The Grin Bin: Mindy Kaling’s ‘Is Everyone Hanging Out Without Me?’

Last Time in The Grin Bin: “Bossypants” by Tina Fey

When someone says “Mindy Kaling,” those who are familiar with her work on The Office feel they have a pretty clear picture of who she is.mindy_kaling_book

Needy, neurotic, sweet, uninhibited; and not to mention hilarious.

When I first found out the comedienne was primed to release a book (coming this November, keep an eye out!), I wasn’t sure what to expect.

Sure, Tina Fey made sense, along with Chelsea Handler and the like — as they were all known to have been writers prior to painting Hollywoodland red — but Mindy Kaling felt like a random outlier. Who is this Mindy Kaling in real life?  I wondered.  What will she write about?

So, naturally, I was intrigued and I jumped at the chance to read the 25-page preview that was released just last week.

What I found were several chapters with titles like “Don’t Peak in High School,” “Guys Need to Do Almost Nothing to Be Great,” and “Someone Explain One-Night Stands to Me,” which, at surface level, sound like headers for great how-to essays on being awesome or growing up or teaching men a lesson.

Really, though, the passages that followed were less about how she got to be where she is, and more like declarative statements of, “Here I am, bitches, and here are my thoughts.  I have a lot of thoughts,” but with that Kaling/Kelly-Kapoor-esque unapologetic-and-sweet cocktail we know and love her for.

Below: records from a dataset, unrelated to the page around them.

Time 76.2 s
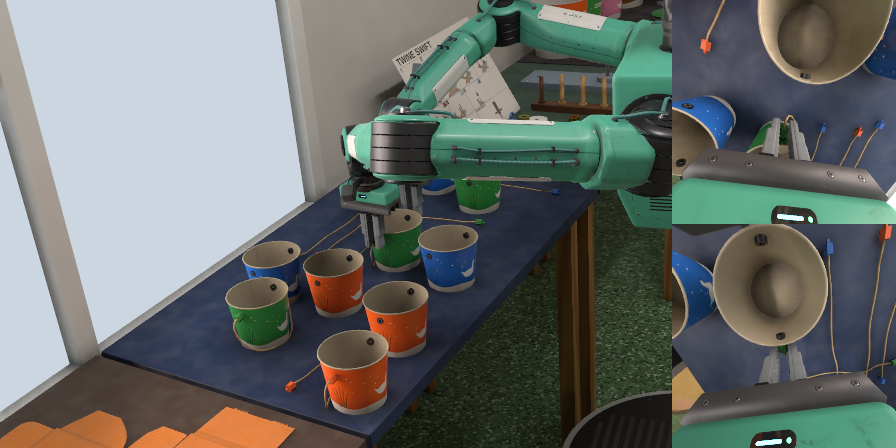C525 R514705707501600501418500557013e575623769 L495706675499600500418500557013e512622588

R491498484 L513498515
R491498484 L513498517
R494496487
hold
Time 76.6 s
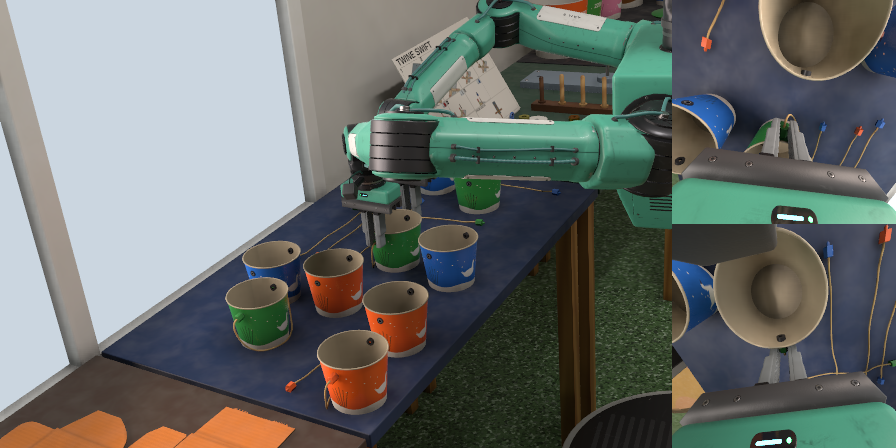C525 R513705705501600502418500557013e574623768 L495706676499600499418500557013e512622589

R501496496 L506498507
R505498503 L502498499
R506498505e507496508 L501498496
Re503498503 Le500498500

She openly admits to being that annoying friend, like when she outlines an exchange she had about the dangers of a one-night stand:

EXCITED SEXUALLY-LIBERATED FRIEND:  So, then it was like 2AM that same night, and he knocked on my apartment door.  I was in my robe and nothing else — 

ME:  No underwear?

ESLF:  No.  I said “nothing else.”

M:  I feel like you were wearing underwear.  That’s how you are in, like, repose?

ESLF:  Yes.  So he knocked at the door —

M:  Wait!  Sorry.  I’m just realizing: Your doorman let him up without ever seeing him before?  Doesn’t that disturb you that your doorman would just let any old person off the street up to your apartment?  I would give my doorman a book of photos of accepted guests that he could reference —

ESLF: I’m doing fine with my doorman.

M: I would’ve established a different procedure.

And her casual, everyday writing style drives the fact that, so far at least, the overall narrative is based on personal revelations she’s experienced with a world of things; and, if anything, it’s just an excuse to wordvomit comical genius into literature:

[From “Guys Need to do Almost Nothing to Be Great”]

1. Buy a well-fitting peacoat from J.Crew.  Or wait until Christmas sales are raging and buy a designer one, like Varvatos or something.  Black looks good on everyone (Obvious Cops) and matches everything (Duh Police), but charcoal grey is good too.  You can always look like a put-together Obama speech-writer with a classy peacoat.

Sure, at first the superfluous “somethings” and “likes” might make the voice sound like it’s coming straight out of Cher from Clueless, but just like Cher, there’s an unassuming wit and self-awareness that catches you off guard, disarms you, and you just can’t deny.  Or something.

So bottom line is: this avid comedy reader, at least, can’t wait til she can get her hands on the whole enchilada; spicy with salsa and self and BFF love cheese and all.  Like, yeah.